In the intriguingly titled French comedy My Donkey, My Lover & I, Antoinette (Laure Calamy) is a vivacious and goofy schoolteacher in a French provincial town. She’s single, but she’s head over heels into a fling with a married man. She’s excited that’s he’s taking her away to a resort at the upcoming school holiday, but – at the very last minute – he instead submits to a mountain hiking trip with his family.
Antoinette’s distraught and angry disappointment soon transforms into determination and lunacy – she decides to go to the same network of mountain trails, rent a donkey and encounter him in the mountains.
Here’s what I didn’t know before I stumbled on this film at the Mill Valley Film Festival. In 1879, a lovelorn Robert Louis Stevenson, with only a donkey companion, took a solitary hike in Southern France and penned his travel memoir Travels with a Donkey in the Cévennes. It’s common for today’s French to spend a week of their vacations re-creating Stevenson’s experience. It’s a thing, and it’s spawned a cottage industry of donkey rentals and mountain hostels.
Antoinette can be an over-sharer, and when she blurts her mission to another hiker, it goes viral, and soon everyone else in the mountains knows. Having prepared for a lie-by-the-pool vacation, she is ill-equipped, especially in the footwear department, to trudge over mountains,. And, of course, she gets the very most uncooperative donkey. How is she going to find her lover – and, if she does, what is she going to do with him?
Laure Calamy is a brilliant comic actress (and one of the highlights of last summer’s Sibyl). She knows that the key to comedy is for an actor to be absolutely committed (with no hint of winking at the audience) to an absurd course of action. This is why Buster Keaton, Lucille Ball and Gene Wilder were performance geniuses. And it is why Will Ferrell isn’t as funny as Bill Hader or Kristen Wiig.

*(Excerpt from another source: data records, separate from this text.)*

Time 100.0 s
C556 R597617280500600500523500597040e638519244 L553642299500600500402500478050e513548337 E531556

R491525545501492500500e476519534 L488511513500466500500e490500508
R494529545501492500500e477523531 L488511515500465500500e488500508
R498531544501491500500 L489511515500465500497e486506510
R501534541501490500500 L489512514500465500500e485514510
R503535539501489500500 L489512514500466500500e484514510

In My Lover, My Donkey & I, Calamy is all in on Antoinette, a woman who can be both alarmingly unself-conscious and cringingly self-conscious, and both pathetic and empowered. Antoinette endures indignity after indignity, but Calamy’s radiance shines through.
The premise of this film seems utterly unbelievable, but the story is based on actual events which are well-known in France, hence the French title Antoinette dans les Cévennes.
My Lover, My Donkey & I may not be Annie Hall or even There’s Something About Mary, but there are worse ways to spend 97 minutes than with the delightful Laure Calamy. It’s opening July 22, including in the Bay Area at the Opera Plaza and the Rafael.